If He want to do something however, he should deal with the IMF, the world bank, the WTO, these imperial organizations are the one bringing the economies of the third world countries including African and South American down.
The aids pandemic and Malaria infections have become the American foreign policies towards Africa. If there are successes in those fronts well and good, but those have never been the daily concerns of ordinary Africans. The daily concerns are jobs, land and better way of living and those are being offered partly by the direct foreign investments, not only from china but also from other middle income countries including the Arabic and North African countries.
The advice I would give Americans is that stop being too simplistic with the world view, because others also are reading and having a take and an opinion in their life and what concerns them.
Greg,
You are correct on the incorrect use of Afrikaners, which applies to whites in South Africa of European descent who speak Afrikaans. We should have said Africans. Thanks for pointing out the error.
As far as the reference to Africa as the “Dark Continent,“ there are many who think it still applies despite its archaic roots.
Though Africa is mapped, as you say, much of the continent still lacks electricity rendering it literally ‘dark’ at night and, I would argue, that because of the present conditions there, some of which you cite, there’s a metaphoric darkness that remains even as national boundaries have been defined. There are no “journalistic jollies” for us any rate.
Our point here is that China is continuing the history of exploitation that forever has shaped Africa. The West has played an enormous part in this, but also has engaged in some humanitarian efforts and has opposed—admittedly, primarily with words rather than real action—the horrific abuses of the African people.
China, meanwhile, has actively engaged in a policy of looking the other way while feeding corrupt governments the money to sustain their bloody rule.

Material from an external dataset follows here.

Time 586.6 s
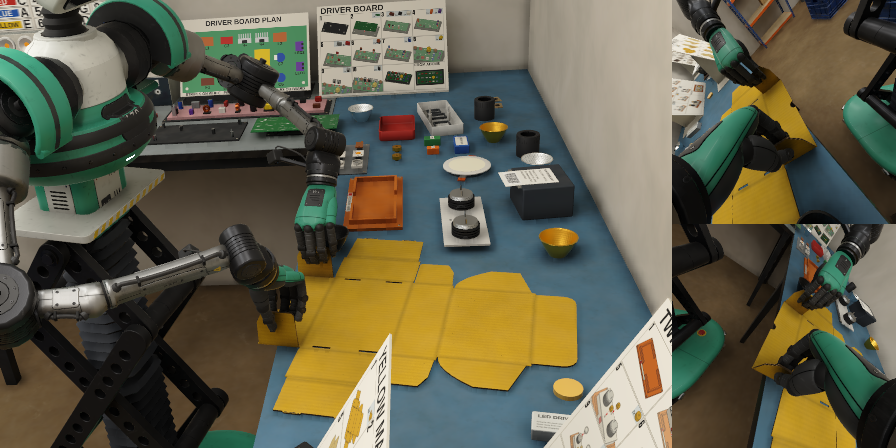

None of this takes away from the valid points you make. As China is investing in Africa coveting natural resources, American corporations are investing in China coveting cheap labor. In the process, we are steadily losing our capacity to produce while helping a mortal enemy build wealth.
Undoubtedly, our failures have helped drive Africa’s willingness to welcome China. America and the West’s “positive support” is indeed badly tainted.
We share your hope that Obama will help ‘America win the hearts of African nations.‘ Whether that will or can translate to real action—his attention is likely to be elsewhere—is another question.
It is always a matter of concern when we have competition for natural resources that we need. This particular situation is largely self-inflicted. As our short-sighted CEO’s ship American jobs, American manufacturing technology and American dollars to the Chinese, they are also arming a potentially dominating enemy. The acquisition of natural resources is a logical first step for them to become a power that may replace the United States in short order.
I must say that the editorial’s comment about foreign workers taking jobs that AFRIKANERS covet indicates to me that you don’t know who the afrikaners are.
While anachronistic terms like “the Dark Continent” may give you journalistic jollies, it has lost its meaning since Africa has been fully mapped for so many years.
In addition to our funding of China, our failure to maintain the moral high-ground with respect to Africa is likely to make that continent much more likely to seek another suitor. Staying silent in the face of genocide, refusing to allow impoverished nations to manufacture generic AIDS drugs at a more realistic price for the patients, and other shortfalls taint all of the positive American support of African nations.
We need to be more aware of the image that we engender in such areas of the world. Electing President Obama is a fantastic first step, and I expect many more to come. In the end, America may yet win the hearts of African nations and those in many other parts of the world.